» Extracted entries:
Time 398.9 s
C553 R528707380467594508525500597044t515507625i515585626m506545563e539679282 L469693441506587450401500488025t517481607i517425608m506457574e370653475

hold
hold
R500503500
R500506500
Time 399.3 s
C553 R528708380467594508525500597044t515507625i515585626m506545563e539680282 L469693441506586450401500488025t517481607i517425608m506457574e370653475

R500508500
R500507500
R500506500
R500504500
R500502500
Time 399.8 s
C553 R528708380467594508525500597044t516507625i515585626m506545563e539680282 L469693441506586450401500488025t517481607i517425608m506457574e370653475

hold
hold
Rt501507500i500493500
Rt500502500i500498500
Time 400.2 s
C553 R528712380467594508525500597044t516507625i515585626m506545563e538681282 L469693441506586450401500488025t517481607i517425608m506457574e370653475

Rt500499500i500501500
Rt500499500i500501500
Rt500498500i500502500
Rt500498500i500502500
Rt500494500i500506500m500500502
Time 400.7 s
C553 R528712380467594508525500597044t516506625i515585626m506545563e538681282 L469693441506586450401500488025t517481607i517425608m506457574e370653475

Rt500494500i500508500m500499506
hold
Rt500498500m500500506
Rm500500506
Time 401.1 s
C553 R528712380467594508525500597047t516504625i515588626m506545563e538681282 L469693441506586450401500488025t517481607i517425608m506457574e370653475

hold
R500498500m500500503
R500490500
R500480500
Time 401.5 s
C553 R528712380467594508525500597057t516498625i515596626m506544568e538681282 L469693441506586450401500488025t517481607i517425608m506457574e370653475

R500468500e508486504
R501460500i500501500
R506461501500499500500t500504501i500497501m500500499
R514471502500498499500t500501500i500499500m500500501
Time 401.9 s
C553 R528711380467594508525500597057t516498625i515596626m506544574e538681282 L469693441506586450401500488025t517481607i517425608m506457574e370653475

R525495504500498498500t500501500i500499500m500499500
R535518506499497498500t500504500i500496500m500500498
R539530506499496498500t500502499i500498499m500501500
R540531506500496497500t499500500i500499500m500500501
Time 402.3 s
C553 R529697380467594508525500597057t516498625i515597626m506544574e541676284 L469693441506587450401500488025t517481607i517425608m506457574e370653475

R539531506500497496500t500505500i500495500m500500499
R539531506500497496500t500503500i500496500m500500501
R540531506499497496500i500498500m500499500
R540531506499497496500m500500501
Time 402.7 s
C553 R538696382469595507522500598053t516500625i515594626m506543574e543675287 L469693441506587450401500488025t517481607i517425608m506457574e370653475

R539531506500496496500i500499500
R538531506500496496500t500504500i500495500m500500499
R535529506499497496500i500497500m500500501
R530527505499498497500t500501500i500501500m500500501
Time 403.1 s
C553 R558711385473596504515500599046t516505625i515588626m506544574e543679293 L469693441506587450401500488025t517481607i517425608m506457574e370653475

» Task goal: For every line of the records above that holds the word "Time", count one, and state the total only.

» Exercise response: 11